After reviewing the evidence, we conclude the trial court's finding amounted to harmless error beyond a reasonable doubt. It was uncontroverted that defendant fired a semi-automatic weapon during his altercation with Officer Ray. A semi-automatic pistol in its normal use is hazardous to the lives of more than one person. State v. Antoine, 117 N.C.App. 549, 551, 451 S.E.2d 368, 370 (1995). The evidence shows that defendant fired his weapon at the police officers and the police officers fired shots at the defendant while customers were inside the store. Some customers were in their cars when the shooting began and ran into the store for safety. Two customers testified they either hid in their cars or in the store to avoid the bullets. We conclude a rational fact-finder would find that a great risk of death was knowingly *49created to the lives of several people through defendant's actions.
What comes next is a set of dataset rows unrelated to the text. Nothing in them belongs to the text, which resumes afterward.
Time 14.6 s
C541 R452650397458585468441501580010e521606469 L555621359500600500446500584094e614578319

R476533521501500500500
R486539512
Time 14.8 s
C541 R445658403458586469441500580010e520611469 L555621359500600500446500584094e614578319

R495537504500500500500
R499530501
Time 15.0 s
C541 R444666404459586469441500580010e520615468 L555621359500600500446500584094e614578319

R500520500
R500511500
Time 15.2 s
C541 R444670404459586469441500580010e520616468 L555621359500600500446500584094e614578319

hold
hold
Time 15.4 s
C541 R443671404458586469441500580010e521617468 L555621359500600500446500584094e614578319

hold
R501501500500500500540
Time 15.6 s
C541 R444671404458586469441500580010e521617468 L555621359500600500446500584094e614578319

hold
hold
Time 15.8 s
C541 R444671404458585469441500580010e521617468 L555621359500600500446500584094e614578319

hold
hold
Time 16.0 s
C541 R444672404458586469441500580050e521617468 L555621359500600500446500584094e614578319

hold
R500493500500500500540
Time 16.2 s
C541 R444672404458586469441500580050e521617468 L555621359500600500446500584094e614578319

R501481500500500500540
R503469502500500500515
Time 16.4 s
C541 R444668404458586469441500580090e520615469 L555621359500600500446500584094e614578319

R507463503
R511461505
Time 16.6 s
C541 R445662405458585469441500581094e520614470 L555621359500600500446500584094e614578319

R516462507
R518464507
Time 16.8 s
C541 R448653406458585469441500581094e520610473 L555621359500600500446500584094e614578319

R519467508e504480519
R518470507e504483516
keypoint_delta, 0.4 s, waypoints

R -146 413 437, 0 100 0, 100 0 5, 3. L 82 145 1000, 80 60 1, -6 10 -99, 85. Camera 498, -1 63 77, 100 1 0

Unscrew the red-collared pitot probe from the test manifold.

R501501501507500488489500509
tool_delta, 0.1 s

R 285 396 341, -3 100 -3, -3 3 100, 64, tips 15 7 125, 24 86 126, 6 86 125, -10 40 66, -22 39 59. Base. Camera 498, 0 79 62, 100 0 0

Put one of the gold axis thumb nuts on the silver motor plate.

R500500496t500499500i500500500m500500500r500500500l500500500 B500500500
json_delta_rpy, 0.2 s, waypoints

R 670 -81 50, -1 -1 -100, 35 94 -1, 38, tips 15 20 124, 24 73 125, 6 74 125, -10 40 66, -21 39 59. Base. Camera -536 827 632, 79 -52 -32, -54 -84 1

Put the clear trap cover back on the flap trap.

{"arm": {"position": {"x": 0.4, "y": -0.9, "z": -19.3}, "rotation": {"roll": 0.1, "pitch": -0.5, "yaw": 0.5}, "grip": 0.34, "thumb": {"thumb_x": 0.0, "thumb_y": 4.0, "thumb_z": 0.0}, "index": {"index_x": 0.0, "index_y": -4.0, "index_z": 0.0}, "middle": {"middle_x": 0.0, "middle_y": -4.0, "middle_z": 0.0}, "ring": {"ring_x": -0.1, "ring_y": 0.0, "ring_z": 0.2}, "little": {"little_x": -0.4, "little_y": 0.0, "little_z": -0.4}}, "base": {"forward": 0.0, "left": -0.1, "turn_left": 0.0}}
Defendant argues the trial court erred in presuming the defendant was a reasonable person in order to find he knowingly created a great risk of death. Defendant contends evidence of his mental illness was unrebutted by the State and supports a conclusion that he did not act "knowingly." We disagree. Although defendant testified at the re-sentencing hearing that he did not know what happened that night, every person is presumed sane and the burden of proving insanity is on the defendant. State v. Dorsey, 135 N.C.App. 116, 118, 519 S.E.2d 71, 72 (1999). A diagnosis of mental illness is not conclusive on the issue of insanity. State v. Leonard, 296 N.C. 58, 65, 248 S.E.2d 853, 857 (1978). In this case, the jury considered the issue of whether defendant's actions were excused by the insanity defense and the jury did not find that defendant was insane. We conclude the trial court's finding of the aggravating factor was harmless beyond a reasonable doubt.
No error.
Chief Judge MARTIN concurs.
Judge GEER dissents in a separate opinion.